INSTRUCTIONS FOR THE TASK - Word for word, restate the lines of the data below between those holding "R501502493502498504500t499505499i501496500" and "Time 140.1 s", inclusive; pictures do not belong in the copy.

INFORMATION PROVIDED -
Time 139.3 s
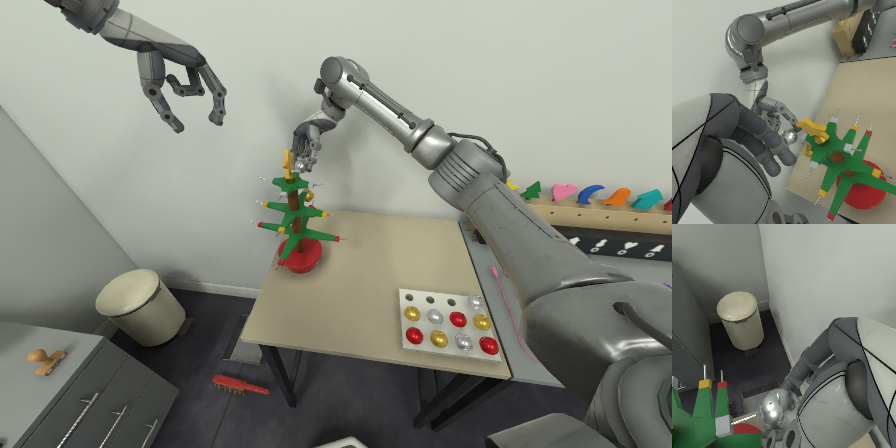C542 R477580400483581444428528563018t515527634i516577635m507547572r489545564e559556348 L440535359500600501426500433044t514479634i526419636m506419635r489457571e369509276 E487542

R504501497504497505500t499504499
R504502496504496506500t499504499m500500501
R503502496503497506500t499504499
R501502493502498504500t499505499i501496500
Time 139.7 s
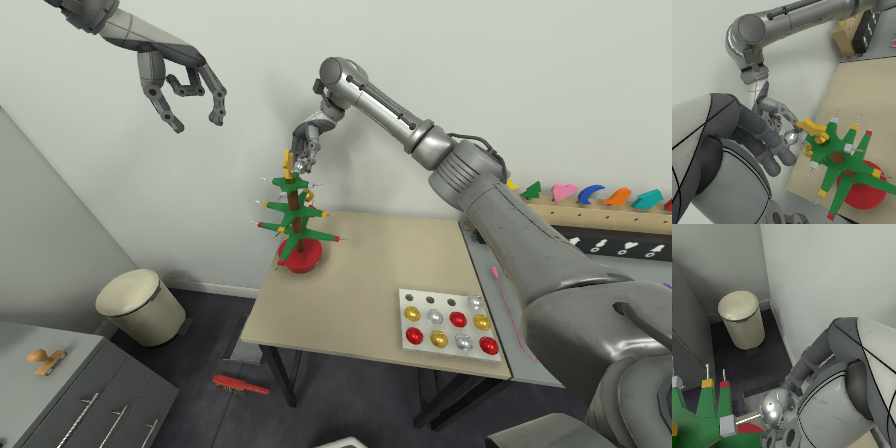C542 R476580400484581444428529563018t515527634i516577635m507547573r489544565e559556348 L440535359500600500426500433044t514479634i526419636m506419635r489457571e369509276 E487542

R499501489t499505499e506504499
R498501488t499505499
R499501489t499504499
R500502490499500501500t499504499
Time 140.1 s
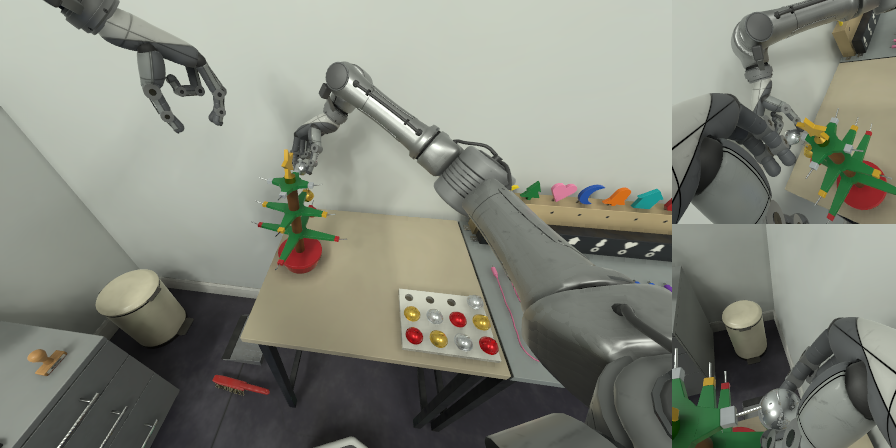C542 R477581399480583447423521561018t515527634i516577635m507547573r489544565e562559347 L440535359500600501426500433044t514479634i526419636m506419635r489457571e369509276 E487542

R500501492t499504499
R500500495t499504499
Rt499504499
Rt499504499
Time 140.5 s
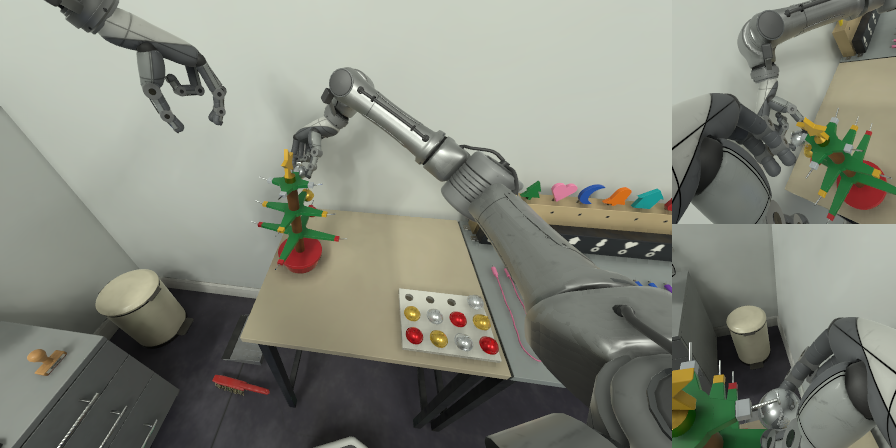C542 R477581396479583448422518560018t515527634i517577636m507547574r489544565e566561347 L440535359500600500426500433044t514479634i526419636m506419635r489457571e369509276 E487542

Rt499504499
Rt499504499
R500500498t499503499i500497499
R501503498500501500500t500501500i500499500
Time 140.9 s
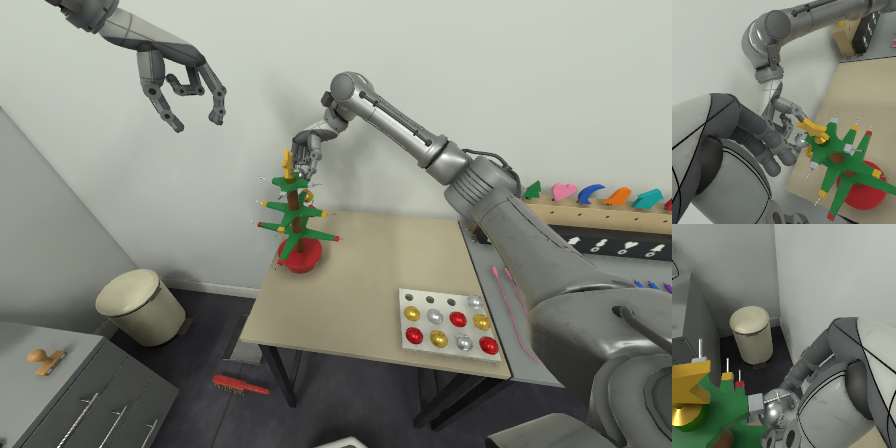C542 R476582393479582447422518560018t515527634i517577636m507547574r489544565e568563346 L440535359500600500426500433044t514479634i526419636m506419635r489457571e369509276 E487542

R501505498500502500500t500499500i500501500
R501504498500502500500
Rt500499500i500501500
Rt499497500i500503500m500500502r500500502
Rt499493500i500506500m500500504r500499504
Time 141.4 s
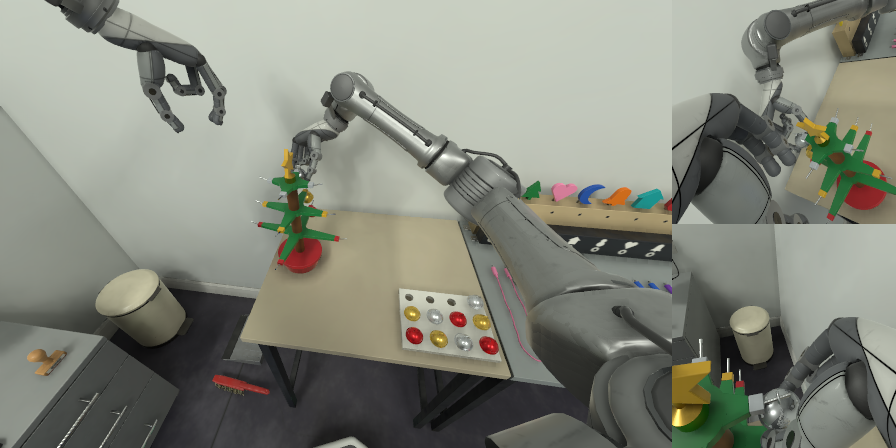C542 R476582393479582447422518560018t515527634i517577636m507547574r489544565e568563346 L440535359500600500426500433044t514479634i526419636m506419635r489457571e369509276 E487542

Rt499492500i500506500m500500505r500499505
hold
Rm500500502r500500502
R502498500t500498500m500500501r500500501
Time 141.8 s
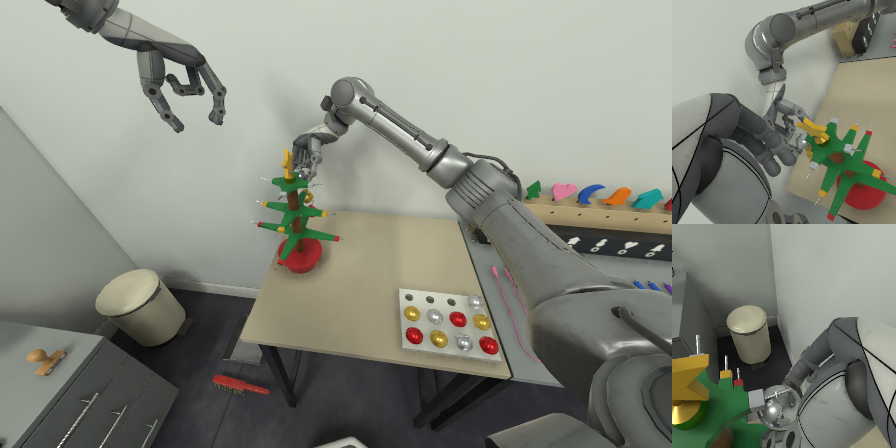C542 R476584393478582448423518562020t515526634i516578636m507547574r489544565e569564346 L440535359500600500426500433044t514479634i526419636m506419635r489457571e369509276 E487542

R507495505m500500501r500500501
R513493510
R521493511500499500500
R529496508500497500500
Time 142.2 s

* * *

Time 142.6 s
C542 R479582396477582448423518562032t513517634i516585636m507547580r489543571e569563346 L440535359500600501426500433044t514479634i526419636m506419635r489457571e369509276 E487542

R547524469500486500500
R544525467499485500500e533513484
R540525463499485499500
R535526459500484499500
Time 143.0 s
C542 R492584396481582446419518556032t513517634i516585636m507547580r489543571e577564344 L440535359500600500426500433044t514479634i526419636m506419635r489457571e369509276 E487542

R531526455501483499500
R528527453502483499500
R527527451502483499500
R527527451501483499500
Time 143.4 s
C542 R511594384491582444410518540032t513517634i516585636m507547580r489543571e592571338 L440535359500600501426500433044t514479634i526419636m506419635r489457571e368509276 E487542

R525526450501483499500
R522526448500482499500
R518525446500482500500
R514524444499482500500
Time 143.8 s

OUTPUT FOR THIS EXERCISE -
R501502493502498504500t499505499i501496500
Time 139.7 s
C542 R476580400484581444428529563018t515527634i516577635m507547573r489544565e559556348 L440535359500600500426500433044t514479634i526419636m506419635r489457571e369509276 E487542

R499501489t499505499e506504499
R498501488t499505499
R499501489t499504499
R500502490499500501500t499504499
Time 140.1 s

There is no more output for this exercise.